Welcome to Radical Brighton

The Radical Brighton project started in the summer of 2016 as a means of preserving a perishable archive of grassroots publications created in the sixties, seventies and eighties in the UK, including Brighton.

Handmade zine-y publications, these are time capsules of those youth generations who leave us a primary resource of formative democratic and countercultural movements. This collection of local papers is among the first examples of subcultures speaking to themselves and they share their diaries, calendars, illustrations, poetry and much more.

To access the digitised papers, browse by Tags which are on the homepage and embedded in each post. Bibliographic information about each item is at the top of each post. This project also documents the process of creating an archive of local press which you can read about by looking at the ‘documentation’ Tag. The papers are released in stages, the first book to be scanned was Alternative Brighton (1973) and the first run of titles to be scanned will be Librarians for Social Change.
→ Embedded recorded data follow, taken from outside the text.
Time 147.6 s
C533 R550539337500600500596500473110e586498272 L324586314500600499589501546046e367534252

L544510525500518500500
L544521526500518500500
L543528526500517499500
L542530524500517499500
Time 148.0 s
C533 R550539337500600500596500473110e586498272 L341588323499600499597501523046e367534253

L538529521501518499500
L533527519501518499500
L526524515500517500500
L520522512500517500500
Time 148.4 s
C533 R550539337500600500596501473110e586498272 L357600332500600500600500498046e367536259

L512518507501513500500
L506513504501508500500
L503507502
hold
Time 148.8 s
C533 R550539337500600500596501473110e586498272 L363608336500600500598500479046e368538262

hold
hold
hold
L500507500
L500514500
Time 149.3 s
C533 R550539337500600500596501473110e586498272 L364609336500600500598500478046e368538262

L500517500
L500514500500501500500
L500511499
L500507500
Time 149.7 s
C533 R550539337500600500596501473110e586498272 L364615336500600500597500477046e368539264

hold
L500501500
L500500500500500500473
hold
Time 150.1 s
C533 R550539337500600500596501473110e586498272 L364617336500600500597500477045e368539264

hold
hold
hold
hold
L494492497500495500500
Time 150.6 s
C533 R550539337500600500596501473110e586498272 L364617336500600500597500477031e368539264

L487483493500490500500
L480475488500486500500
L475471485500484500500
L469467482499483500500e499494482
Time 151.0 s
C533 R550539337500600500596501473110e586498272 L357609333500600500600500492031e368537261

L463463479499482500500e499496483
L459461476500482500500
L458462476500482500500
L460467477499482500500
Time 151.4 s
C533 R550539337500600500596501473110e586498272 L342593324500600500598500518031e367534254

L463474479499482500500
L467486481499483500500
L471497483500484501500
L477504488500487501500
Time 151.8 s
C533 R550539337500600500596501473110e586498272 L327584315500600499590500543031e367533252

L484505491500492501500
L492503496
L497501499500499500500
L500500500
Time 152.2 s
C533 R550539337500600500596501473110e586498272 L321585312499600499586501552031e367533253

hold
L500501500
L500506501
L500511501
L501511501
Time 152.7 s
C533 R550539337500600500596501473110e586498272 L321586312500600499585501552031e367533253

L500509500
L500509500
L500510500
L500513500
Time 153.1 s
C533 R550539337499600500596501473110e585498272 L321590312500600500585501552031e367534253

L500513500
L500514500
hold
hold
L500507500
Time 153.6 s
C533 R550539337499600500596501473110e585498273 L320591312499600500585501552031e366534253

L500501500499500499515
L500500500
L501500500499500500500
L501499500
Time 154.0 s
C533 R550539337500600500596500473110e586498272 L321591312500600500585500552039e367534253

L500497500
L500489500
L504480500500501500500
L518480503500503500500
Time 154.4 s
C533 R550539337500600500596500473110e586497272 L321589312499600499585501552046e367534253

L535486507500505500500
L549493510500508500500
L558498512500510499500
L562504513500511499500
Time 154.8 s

A significant resource for this digitisation project is the collection created by John Spiers, founder of Brighton-based Harvester Press. In the early 90s Harvester microfilmed a selection of issues from 132 local press publications and released these as The Underground and Alternative Press in Britain. This collection is being digitised for the first time by the St. Peters House Library preserving an important but perishable material archive.

Titles in the Underground Press Collection on microform at the St. Peters House Library  (Credit for listing the titles : Josef Cabey)

The Underground and Alternative Press in Britain: a Bibliographical Guide with historical notes / John Spiers

Anyone who seeks to understand how people started to live self-chosen lives and create their own spaces and community in the UK will require access to these papers.